Whether you’re a fan of photographer Pete McKinnon’s YouTube channel or not, this Nomatic backpack that bears his name is excellent. It’s a large pack that zips open from the back, has quick side access points and uses chunky zips that feel satisfyingly rugged — and don’t seem to mind when it’s crammed full of gear. The pack has a rubberized outer material that feels just as robust and can be wiped clean when it inevitably gets caked in mud upon being placed on the ground.
The Nomatic pack has removable inserts to organise your gear, as well as optional modules for storing your camera batteries, filters and SD cards — which I had but found I didn’t use. There’s also a cube pack module which is itself a smaller backpack which compresses down to fit in the main pack. Nomatic says this is a great choice for travellers who want to take their camera gear with them, but may not want to carry all of it with them every day.
If you’re after a large-capacity, burly backpack for comfortably taking a lot of your gear into the mountains, this is a solid option to consider.
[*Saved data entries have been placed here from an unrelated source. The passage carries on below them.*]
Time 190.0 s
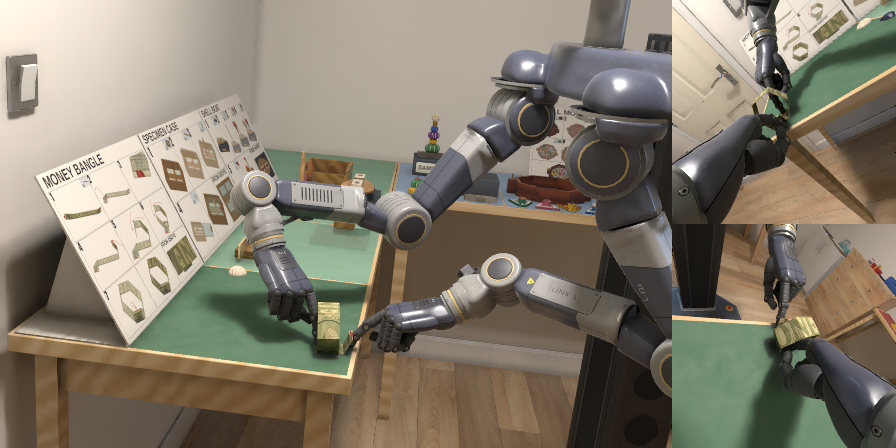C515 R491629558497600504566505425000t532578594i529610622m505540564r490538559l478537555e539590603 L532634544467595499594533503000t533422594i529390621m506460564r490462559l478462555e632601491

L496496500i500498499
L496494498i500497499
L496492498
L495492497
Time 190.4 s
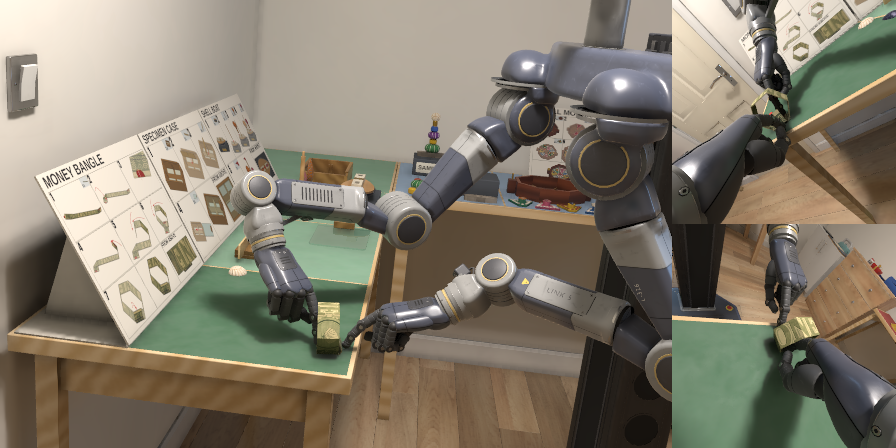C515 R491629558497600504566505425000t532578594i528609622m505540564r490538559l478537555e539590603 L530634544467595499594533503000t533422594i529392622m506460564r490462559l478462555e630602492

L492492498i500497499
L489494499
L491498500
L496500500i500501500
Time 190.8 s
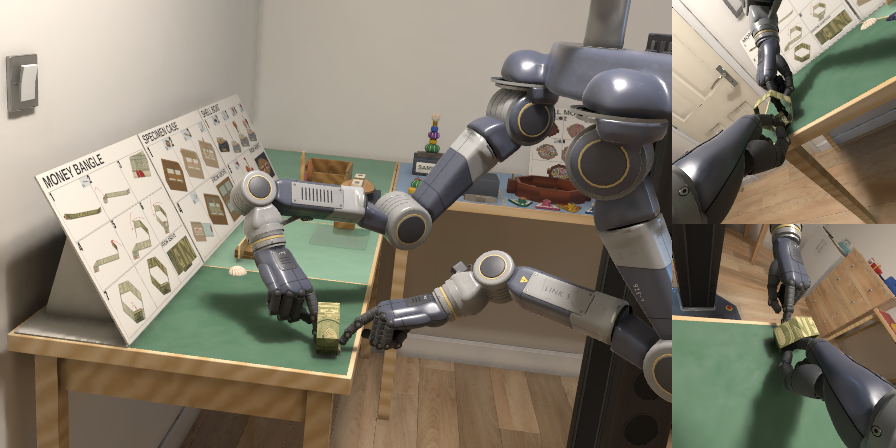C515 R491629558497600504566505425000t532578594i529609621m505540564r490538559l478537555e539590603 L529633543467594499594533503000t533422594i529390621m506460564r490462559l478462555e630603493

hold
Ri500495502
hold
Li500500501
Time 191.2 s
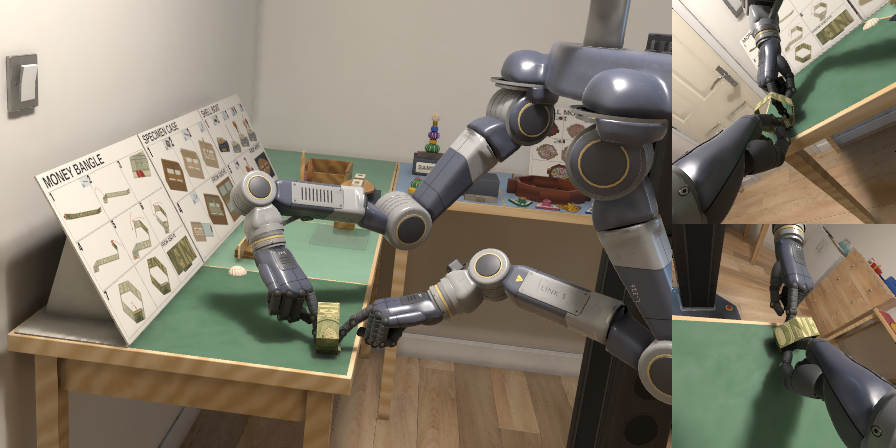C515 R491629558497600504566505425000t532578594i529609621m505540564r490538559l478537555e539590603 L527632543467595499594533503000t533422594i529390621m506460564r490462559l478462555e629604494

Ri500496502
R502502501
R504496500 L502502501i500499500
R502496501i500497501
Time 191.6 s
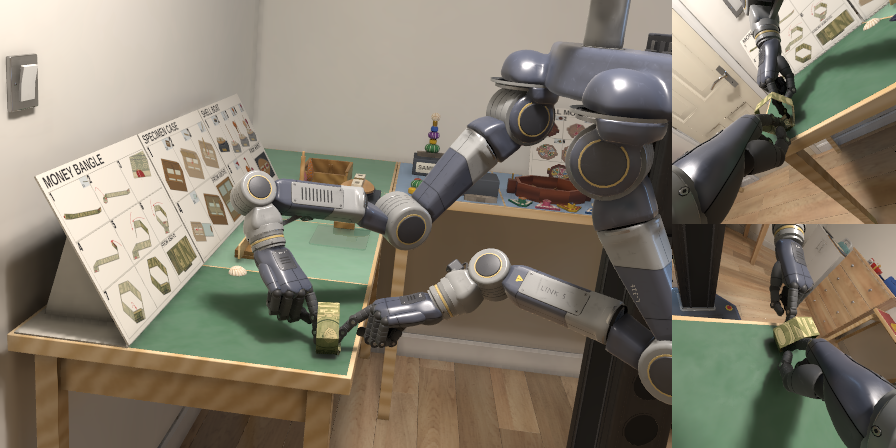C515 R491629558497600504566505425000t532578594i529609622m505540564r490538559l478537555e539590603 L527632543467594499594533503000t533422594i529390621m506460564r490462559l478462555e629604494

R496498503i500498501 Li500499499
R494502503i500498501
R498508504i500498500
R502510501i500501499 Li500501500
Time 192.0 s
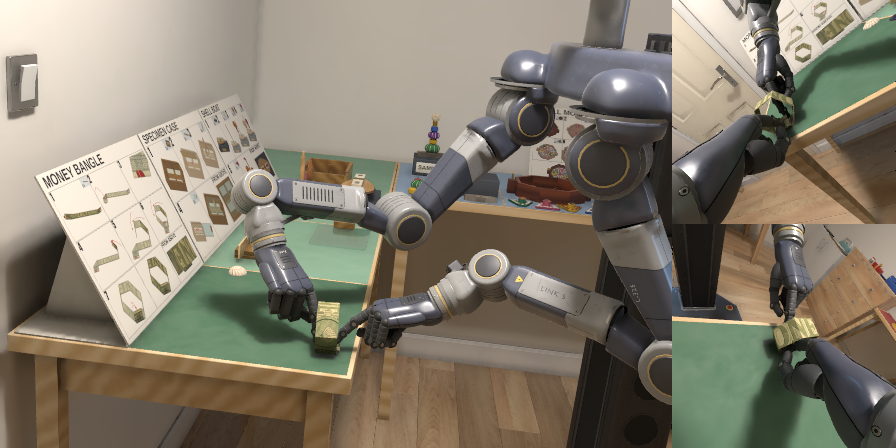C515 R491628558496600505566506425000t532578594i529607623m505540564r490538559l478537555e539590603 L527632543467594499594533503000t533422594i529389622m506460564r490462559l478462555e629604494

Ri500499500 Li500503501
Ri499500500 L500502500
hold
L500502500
The Hadley Pro 2020 messenger bag eschews the urban, technical designs of many of today’s photography bags, instead leaning towards a more classic aesthetic that’ll go just as well with a shirt and tie as it will a mountaineering jacket. It’s made in England from real leather, brass and waterproof-treated canvas and feels robust enough to tackle a jungle expedition.
It holds my Canon 5D MkIV with 24-70mm lens, while comfortably leaving space for an additional lens with two generous pockets on the front for other accessories. The padded inserts that protect the camera can also be removed, allowing you to use the Hadley Pro as a regular shoulder bag.